A little complaining and a small dose of whining is fine now and then, but both whining and complaining can quickly turn into excuses for not sucking it up and taking care of business. Probably because I can’t see, one example of whining and complaining that truly annoys me is “I’m blind so I can’t and no one should expect me to.” I suspect the root of this for me is not having much patience for anyone who keeps finding excuses for not taking care of business. (Feel free to substitute any condition or issue that someone uses as an excuse for not digging in and doing whatever he or she needs to do to succeed.)

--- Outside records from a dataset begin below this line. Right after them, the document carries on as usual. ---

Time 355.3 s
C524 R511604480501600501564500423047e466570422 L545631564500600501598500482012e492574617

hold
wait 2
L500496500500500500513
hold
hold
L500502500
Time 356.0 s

This blind thing is a lot of things but not all that complicated. First, it’s a condition that ranges from mild to severe, just like most conditions. Wherever we are on that continuum, it’s likely to get worse, at least until our condition is severe. That be as it may, there is not much we can do about it other than to whine. – Never under estimate the real value in whining. Our condition won’t change but whining can help us cope.
Second, blind and blindness are also variables. The condition may be static or getting worse, but how we experience them is far from static. For example, I am on average about 5% blind. Sometimes I am nearly 0% blind and once in a while virtually 100% blind. So, what accounts for the variability? Not the condition for sure. It is what it is and isn’t changing since the lights are permanently off for me.

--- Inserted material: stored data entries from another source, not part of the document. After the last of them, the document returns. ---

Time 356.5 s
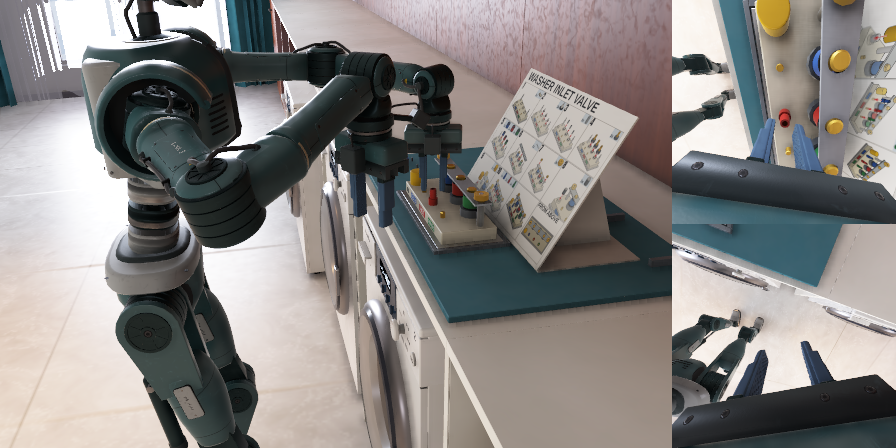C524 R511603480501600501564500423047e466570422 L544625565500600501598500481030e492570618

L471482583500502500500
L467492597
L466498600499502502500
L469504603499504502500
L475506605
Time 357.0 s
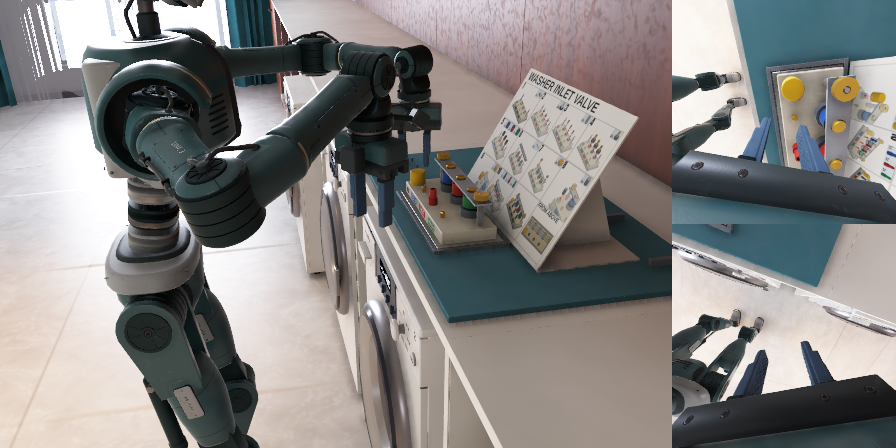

Here’s the deal. When I am in my house, sitting in my chair, listening to my music on my sound system, I am 0% blind. The condition has no effect and represents no limitation.
Alternatively, a while back, I needed to get my State ID renewed. I got an Uber and headed off to the ID updater. The Uber arrived and I got out, already talking with an Aira agent to help me by video call with getting inside and with finding the ID updater. Still maybe only 20% blind.
But, and there are those buts. Just as soon as I walked inside and had taken less than a dozen steps, the cell signal dropped. At that moment, I was nearly 100% blind. I didn’t even know how to get back outside. I did manage to recover from that very dark place with the help of a passer-by, but for a few minutes, it was pretty grim.
I could tell you a thousand stories about “Just how blind am I right now,” but I suspect you get the point. Yes, blind is a condition, but more importantly, it’s a variable. What matters most is how blind I am right now. FYI, I am sitting at my desk, typing on my computer using my copy of JAWS and am about 2% blind right now.
Here’s the challenge. Whether blind since birth or new to blindness, and whether the condition is mild or severe, the real issue is not the condition. Rather, the real issue is how effectively we manage blind as a variable.
I of course don’t know what your goals and expectations for you may be but do know that my goal is to do whatever I want to do, when and where I want to do it. My expectation for me is that I will develop and maintain the skills and determination needed to reach my goal. As part of that commitment to me, I will find the technology, services, resources, strategies, and advice that can increase my success. – Yes, it would often be much easier and safer to be content staying in my house, sitting in my chair, listening to my music on my sound system, but that simply doesn’t cut it for me, and I sincerely hope it does not cut it for you.